Sen. Rand Paul (R-KY) met with National Security Advisor H.R. McMaster recently and confronted him over his advocacy for increased U.S. presence in Afghanistan, according to an interview with Reason on Friday.
“I saw McMaster not too long ago, and I gave him grief about the Afghan War and said it’s a huge mistake,” Paul recounted to Reason‘s Matt Welch.
“Well, but it’s not nation building,” McMaster replied.
“How can it be anything but national building?” Paul asked McMaster. “We’re on our 16th year there, and you think you’re still fighting the last war. What you’re doing is trying to create a nation where no nation has ever existed.”
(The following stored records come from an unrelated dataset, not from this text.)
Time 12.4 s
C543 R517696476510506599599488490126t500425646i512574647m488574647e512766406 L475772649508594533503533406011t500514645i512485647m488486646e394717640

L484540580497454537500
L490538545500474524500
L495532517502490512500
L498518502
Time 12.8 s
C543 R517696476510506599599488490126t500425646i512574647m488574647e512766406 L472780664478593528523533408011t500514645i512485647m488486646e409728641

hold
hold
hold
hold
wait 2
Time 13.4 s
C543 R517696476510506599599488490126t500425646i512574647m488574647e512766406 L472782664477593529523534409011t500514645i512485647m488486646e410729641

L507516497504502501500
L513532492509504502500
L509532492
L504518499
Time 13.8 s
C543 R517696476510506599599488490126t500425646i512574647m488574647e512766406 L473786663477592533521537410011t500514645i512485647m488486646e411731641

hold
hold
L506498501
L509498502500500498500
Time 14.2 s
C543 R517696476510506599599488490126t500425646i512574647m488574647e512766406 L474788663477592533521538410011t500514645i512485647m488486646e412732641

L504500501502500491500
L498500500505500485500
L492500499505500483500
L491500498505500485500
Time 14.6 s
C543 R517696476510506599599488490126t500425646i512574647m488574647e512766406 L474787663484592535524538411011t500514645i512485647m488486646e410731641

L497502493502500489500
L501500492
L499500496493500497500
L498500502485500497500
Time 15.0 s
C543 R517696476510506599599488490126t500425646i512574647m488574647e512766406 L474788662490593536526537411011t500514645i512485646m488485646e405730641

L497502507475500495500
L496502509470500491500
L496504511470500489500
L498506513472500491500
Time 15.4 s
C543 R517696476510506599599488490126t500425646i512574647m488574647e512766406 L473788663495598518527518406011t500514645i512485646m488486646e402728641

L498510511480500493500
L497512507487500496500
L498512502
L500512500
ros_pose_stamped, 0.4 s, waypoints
Paul went on to say that he does not blame the President for the situation, arguing, “President Trump’s instincts are still leaning against major involvement in foreign war with great land forces.” Paul noted that Trump “campaigned consistently and talked for at least a decade that the Iraq War was a mistake” and has “been saying the Afghan War has lost its purpose and is a mistake” for “five or six years”.
Instead, Paul laid the blame squarely with the “generals” surrounding Trump, specifically naming McMaster, as well as Secretary of Defense James Mattis, and claiming they “wanted to put 50,000 troops in” to Afghanistan. Paul noted the President had “pushed back” on the generals’ proposals, but eventually settled on sending in just 3,000 more troops.
While Paul said “he’d still say [Trump is] circumspect about the idea of our intervention in Afghanistan”, he believes the President has surrounded himself with the “wrong people”. However, he still expressed some cynicism about the foreign policy direction of the administration, arguing that with the “generals whispering in [Trump’s] ears every day”, “more war” is likely, because “the generals don’t like to lose”.
Paul was more optimistic about the future of the party as a whole on foreign policy, noting that the neoconservatives are now “in exile” and “afraid of being publicly whipped”. He considers those in the “realist” wing of the party, which includes many pro-Trump nationalists, to be “fellow travelers”, even though he concedes that they “aren’t perfect”.
Paul also warned about the increasingly interventionist stance of the Democratic Party, which has often criticized the Trump’s administration’s attempts to repair relations with Russia. He described Hillary Clinton as the “leading advocate” of U.S. military involvement in Syria and Libya, and accused interventionists in both parties of having a “very naive worldview” with regards to spreading democracy and civil liberties in the Middle East, given the inhabitants of most Islamic countries have no “tradition of freedom”.